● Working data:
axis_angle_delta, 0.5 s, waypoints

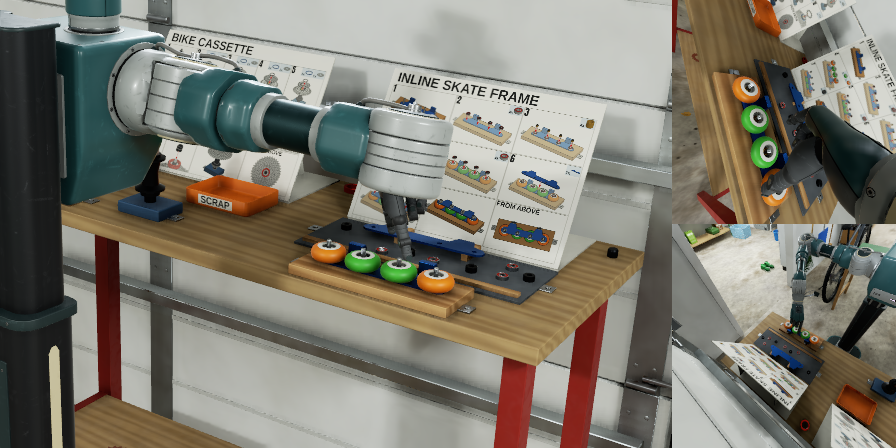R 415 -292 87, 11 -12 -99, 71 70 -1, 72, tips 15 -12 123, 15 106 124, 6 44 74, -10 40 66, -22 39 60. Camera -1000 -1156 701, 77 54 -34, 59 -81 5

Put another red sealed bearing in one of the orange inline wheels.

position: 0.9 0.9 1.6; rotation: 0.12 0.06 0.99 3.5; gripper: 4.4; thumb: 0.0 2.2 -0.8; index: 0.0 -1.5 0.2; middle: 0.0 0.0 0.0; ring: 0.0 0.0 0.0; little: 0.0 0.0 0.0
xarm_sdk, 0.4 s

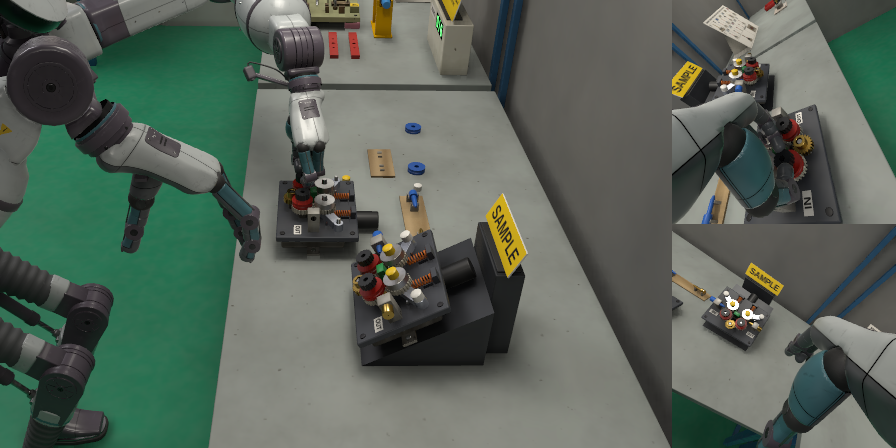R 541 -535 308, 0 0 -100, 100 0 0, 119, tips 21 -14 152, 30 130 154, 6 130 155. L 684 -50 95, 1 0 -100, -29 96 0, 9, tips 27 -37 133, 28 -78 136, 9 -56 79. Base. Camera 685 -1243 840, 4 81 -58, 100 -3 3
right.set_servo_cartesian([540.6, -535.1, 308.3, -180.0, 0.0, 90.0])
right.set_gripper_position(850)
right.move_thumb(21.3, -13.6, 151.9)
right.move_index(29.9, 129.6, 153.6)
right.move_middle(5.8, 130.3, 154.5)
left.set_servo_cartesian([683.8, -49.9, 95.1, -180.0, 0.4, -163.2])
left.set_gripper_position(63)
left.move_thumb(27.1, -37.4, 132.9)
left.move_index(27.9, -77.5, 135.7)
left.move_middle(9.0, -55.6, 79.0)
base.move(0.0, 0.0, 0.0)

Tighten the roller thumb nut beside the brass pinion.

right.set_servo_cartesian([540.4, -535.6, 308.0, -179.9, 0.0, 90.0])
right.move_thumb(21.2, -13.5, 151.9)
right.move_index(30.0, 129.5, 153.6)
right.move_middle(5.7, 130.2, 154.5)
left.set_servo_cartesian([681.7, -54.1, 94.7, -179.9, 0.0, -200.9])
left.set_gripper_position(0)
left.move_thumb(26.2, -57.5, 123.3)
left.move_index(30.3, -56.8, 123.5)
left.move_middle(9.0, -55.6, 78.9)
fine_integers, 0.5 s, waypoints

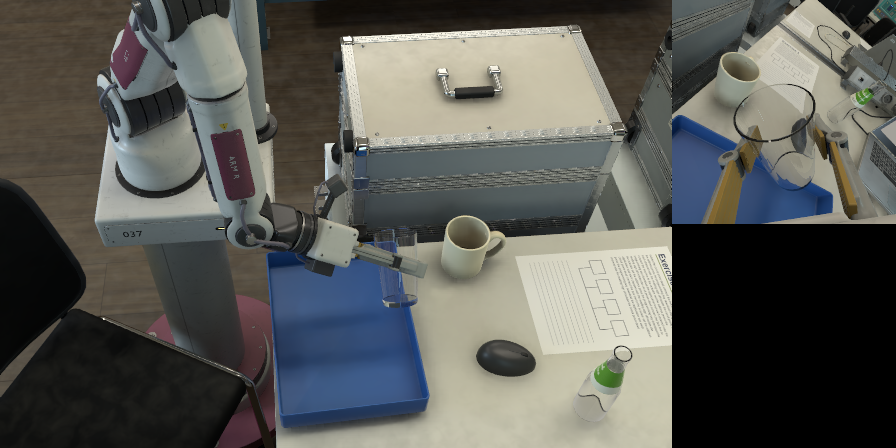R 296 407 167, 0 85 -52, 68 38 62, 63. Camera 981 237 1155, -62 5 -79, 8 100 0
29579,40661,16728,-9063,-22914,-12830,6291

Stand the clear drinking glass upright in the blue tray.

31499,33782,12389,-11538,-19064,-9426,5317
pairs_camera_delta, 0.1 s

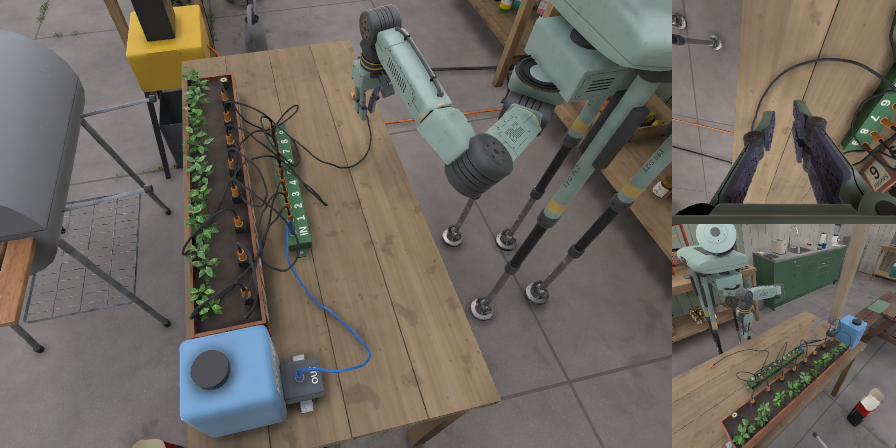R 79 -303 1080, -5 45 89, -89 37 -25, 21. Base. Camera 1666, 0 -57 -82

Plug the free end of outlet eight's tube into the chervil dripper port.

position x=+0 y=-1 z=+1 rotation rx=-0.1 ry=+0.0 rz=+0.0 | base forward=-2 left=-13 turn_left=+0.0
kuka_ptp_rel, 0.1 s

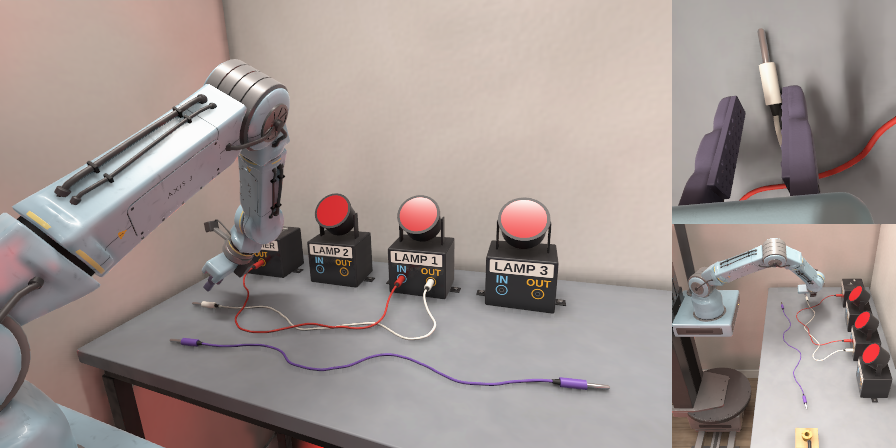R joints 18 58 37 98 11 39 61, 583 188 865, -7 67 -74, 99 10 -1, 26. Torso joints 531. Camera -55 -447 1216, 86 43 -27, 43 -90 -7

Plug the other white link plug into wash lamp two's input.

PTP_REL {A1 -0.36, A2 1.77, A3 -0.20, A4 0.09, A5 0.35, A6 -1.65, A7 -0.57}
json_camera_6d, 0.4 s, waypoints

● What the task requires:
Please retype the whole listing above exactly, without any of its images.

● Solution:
axis_angle_delta, 0.5 s, waypoints

R 415 -292 87, 11 -12 -99, 71 70 -1, 72, tips 15 -12 123, 15 106 124, 6 44 74, -10 40 66, -22 39 60. Camera -1000 -1156 701, 77 54 -34, 59 -81 5

Put another red sealed bearing in one of the orange inline wheels.

position: 0.9 0.9 1.6; rotation: 0.12 0.06 0.99 3.5; gripper: 4.4; thumb: 0.0 2.2 -0.8; index: 0.0 -1.5 0.2; middle: 0.0 0.0 0.0; ring: 0.0 0.0 0.0; little: 0.0 0.0 0.0
xarm_sdk, 0.4 s

R 541 -535 308, 0 0 -100, 100 0 0, 119, tips 21 -14 152, 30 130 154, 6 130 155. L 684 -50 95, 1 0 -100, -29 96 0, 9, tips 27 -37 133, 28 -78 136, 9 -56 79. Base. Camera 685 -1243 840, 4 81 -58, 100 -3 3
right.set_servo_cartesian([540.6, -535.1, 308.3, -180.0, 0.0, 90.0])
right.set_gripper_position(850)
right.move_thumb(21.3, -13.6, 151.9)
right.move_index(29.9, 129.6, 153.6)
right.move_middle(5.8, 130.3, 154.5)
left.set_servo_cartesian([683.8, -49.9, 95.1, -180.0, 0.4, -163.2])
left.set_gripper_position(63)
left.move_thumb(27.1, -37.4, 132.9)
left.move_index(27.9, -77.5, 135.7)
left.move_middle(9.0, -55.6, 79.0)
base.move(0.0, 0.0, 0.0)

Tighten the roller thumb nut beside the brass pinion.

right.set_servo_cartesian([540.4, -535.6, 308.0, -179.9, 0.0, 90.0])
right.move_thumb(21.2, -13.5, 151.9)
right.move_index(30.0, 129.5, 153.6)
right.move_middle(5.7, 130.2, 154.5)
left.set_servo_cartesian([681.7, -54.1, 94.7, -179.9, 0.0, -200.9])
left.set_gripper_position(0)
left.move_thumb(26.2, -57.5, 123.3)
left.move_index(30.3, -56.8, 123.5)
left.move_middle(9.0, -55.6, 78.9)
fine_integers, 0.5 s, waypoints

R 296 407 167, 0 85 -52, 68 38 62, 63. Camera 981 237 1155, -62 5 -79, 8 100 0
29579,40661,16728,-9063,-22914,-12830,6291

Stand the clear drinking glass upright in the blue tray.

31499,33782,12389,-11538,-19064,-9426,5317
pairs_camera_delta, 0.1 s

R 79 -303 1080, -5 45 89, -89 37 -25, 21. Base. Camera 1666, 0 -57 -82

Plug the free end of outlet eight's tube into the chervil dripper port.

position x=+0 y=-1 z=+1 rotation rx=-0.1 ry=+0.0 rz=+0.0 | base forward=-2 left=-13 turn_left=+0.0
kuka_ptp_rel, 0.1 s

R joints 18 58 37 98 11 39 61, 583 188 865, -7 67 -74, 99 10 -1, 26. Torso joints 531. Camera -55 -447 1216, 86 43 -27, 43 -90 -7

Plug the other white link plug into wash lamp two's input.

PTP_REL {A1 -0.36, A2 1.77, A3 -0.20, A4 0.09, A5 0.35, A6 -1.65, A7 -0.57}
json_camera_6d, 0.4 s, waypoints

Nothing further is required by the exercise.